Climate impact of air traffic emissions in dependency of the emission location and altitude

2009 
Within the present work, the dependency of air traffic climate effects with respect to the emission location and altitude is investigated by means of the three-dimensional chemistry-climate-model ECHAM4.L39(DLR)/CHEM/ATTILA. Numerous simulations employing idealized aircraft-like emissions are carried out to systematically study effects of air traffic on contrail coverage, water vapour, ozone and methane and air traffic induced radiative forcing with respect to the emission location and altitude. For the composition of present day air traffic emissions, the overall radiative forcing from non-CO2 effects increases strongly with emission altitude and slightly from the extra-tropics to the tropics, with the largest potential contributions resulting from ozone and stratospheric water vapour. The results of these idealized simulations are used to test whether the climate impact of a realistic air traffic inventory can be reconstructed by linearly recombining these pre-calculated idealized data.
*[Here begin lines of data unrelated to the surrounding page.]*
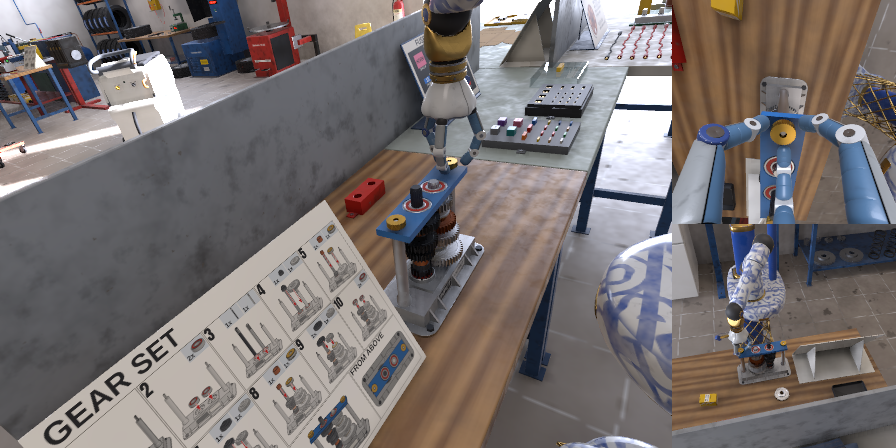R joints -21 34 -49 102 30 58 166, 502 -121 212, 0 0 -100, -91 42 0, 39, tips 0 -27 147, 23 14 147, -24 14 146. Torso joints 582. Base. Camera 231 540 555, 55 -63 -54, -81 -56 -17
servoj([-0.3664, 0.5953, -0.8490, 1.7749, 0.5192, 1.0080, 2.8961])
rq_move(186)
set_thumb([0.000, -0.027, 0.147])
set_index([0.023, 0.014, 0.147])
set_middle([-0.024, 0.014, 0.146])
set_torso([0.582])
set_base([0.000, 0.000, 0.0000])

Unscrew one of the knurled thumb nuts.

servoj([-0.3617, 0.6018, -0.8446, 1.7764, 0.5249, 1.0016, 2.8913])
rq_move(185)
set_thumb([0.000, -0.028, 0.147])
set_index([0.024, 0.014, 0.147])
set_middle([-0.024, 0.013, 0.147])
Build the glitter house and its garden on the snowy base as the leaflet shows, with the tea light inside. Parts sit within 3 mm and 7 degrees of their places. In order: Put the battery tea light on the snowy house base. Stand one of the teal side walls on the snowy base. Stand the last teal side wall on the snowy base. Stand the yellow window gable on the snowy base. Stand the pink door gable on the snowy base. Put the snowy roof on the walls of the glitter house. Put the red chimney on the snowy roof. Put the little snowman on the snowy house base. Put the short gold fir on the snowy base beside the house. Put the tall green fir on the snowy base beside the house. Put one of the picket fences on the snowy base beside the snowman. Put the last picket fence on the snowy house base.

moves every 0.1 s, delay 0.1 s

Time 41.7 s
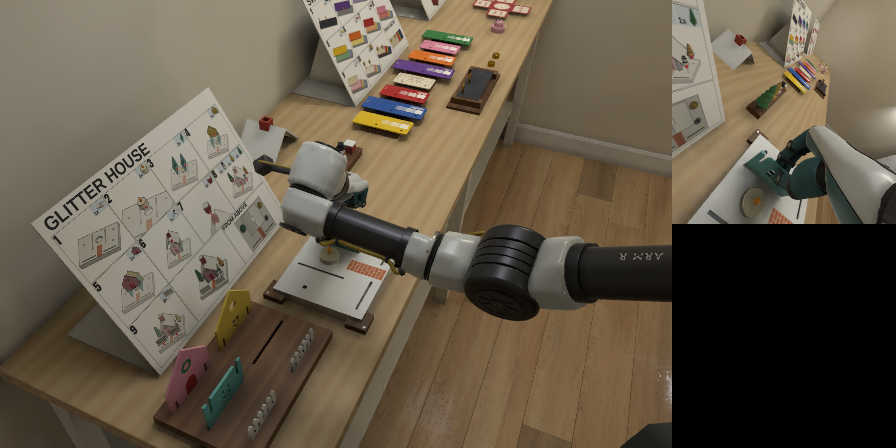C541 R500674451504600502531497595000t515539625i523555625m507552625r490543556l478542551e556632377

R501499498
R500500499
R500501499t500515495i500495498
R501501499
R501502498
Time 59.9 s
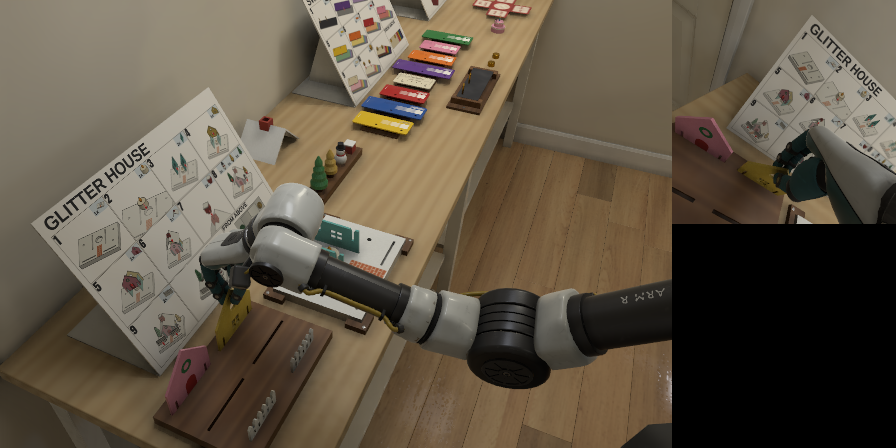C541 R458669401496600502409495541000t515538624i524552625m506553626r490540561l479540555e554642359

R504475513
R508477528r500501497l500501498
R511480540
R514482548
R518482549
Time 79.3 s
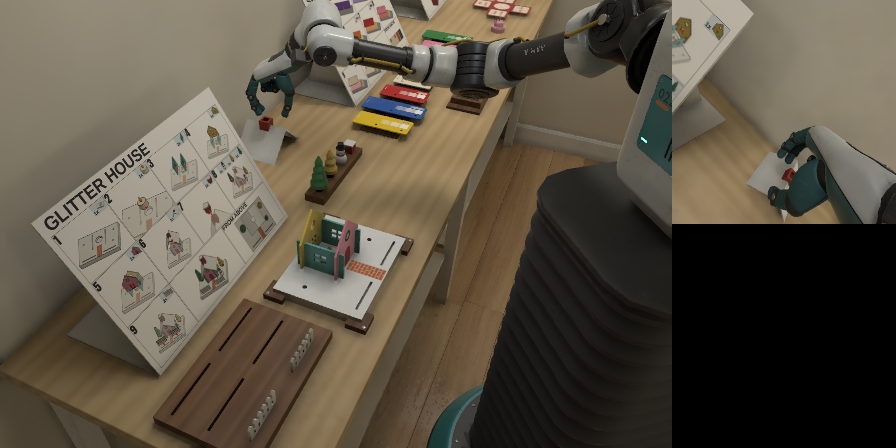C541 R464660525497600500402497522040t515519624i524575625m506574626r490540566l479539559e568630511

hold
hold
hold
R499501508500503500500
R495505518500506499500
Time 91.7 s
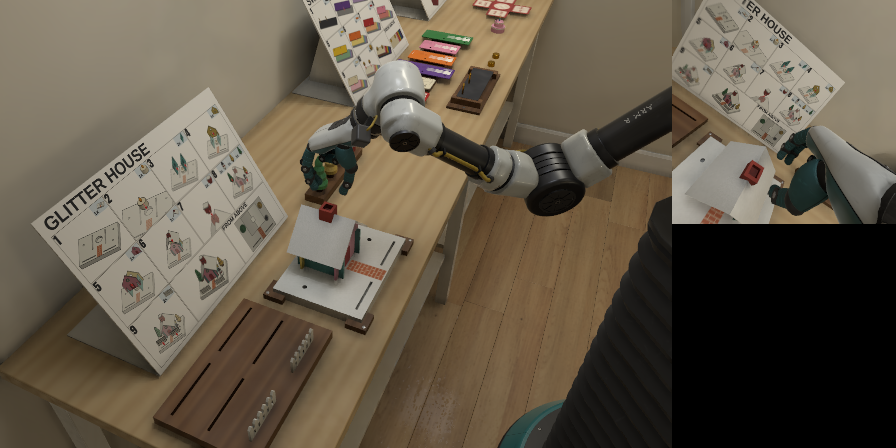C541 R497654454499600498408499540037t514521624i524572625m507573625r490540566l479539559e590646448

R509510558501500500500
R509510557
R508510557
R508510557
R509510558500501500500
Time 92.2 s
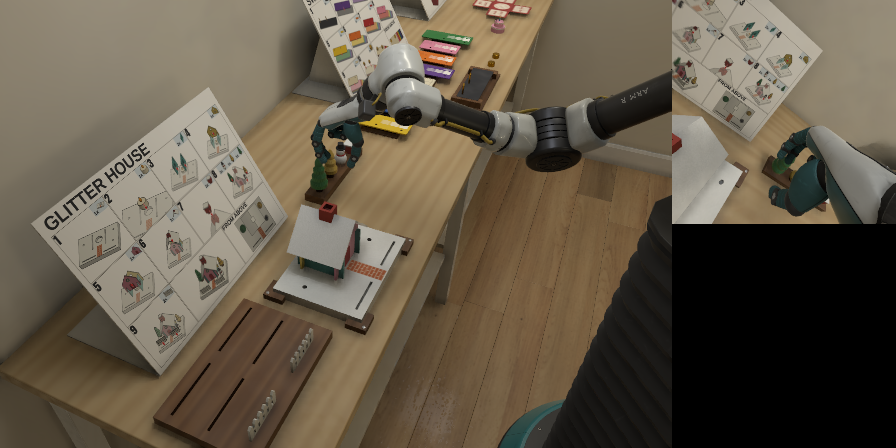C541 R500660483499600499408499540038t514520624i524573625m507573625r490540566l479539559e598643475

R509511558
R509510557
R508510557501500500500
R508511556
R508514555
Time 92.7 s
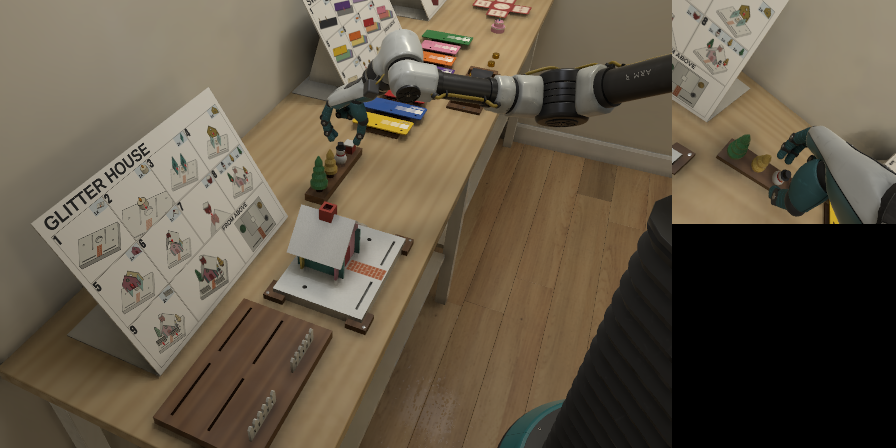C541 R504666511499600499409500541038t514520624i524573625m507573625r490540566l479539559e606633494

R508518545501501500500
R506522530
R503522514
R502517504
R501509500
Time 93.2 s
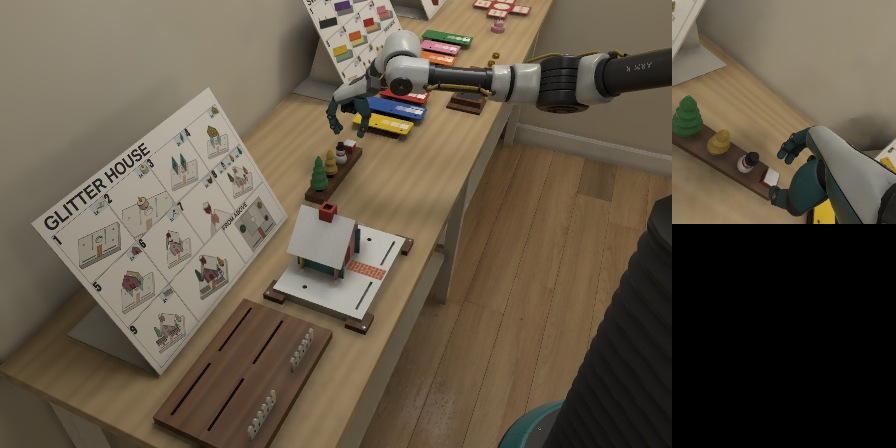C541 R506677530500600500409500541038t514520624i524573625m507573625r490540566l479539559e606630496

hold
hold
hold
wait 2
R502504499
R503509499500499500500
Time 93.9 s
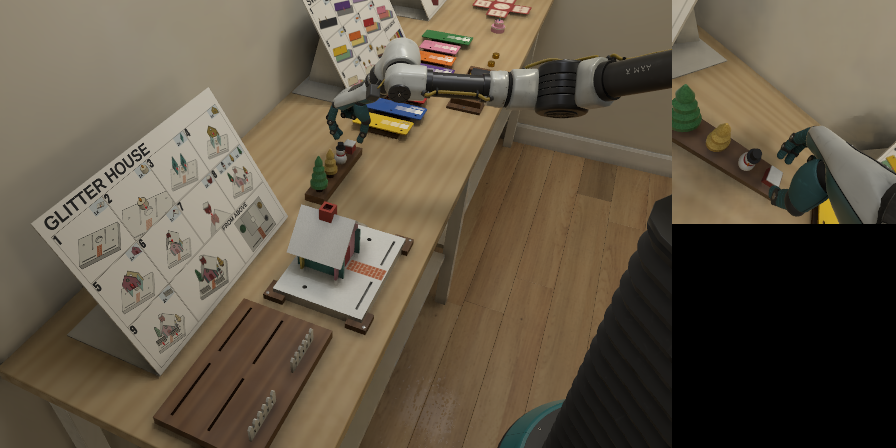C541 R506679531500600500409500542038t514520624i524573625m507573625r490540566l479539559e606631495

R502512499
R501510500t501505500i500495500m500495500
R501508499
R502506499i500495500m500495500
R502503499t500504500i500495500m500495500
This methodology may be particularly useful for the optimization of flight paths with respect to minimum climate impact, as this off-line reconstruction of air traffic perturbations could bypass time consuming global three-dimensional simulations. Perturbations determined by the linear recombination indeed compare well with effects determined by comprehensive chemistry-climate-model simulations. Furthermore, the findings indicate a high potential to reduce non-CO2 air traffic climate effects through optimized flight routing.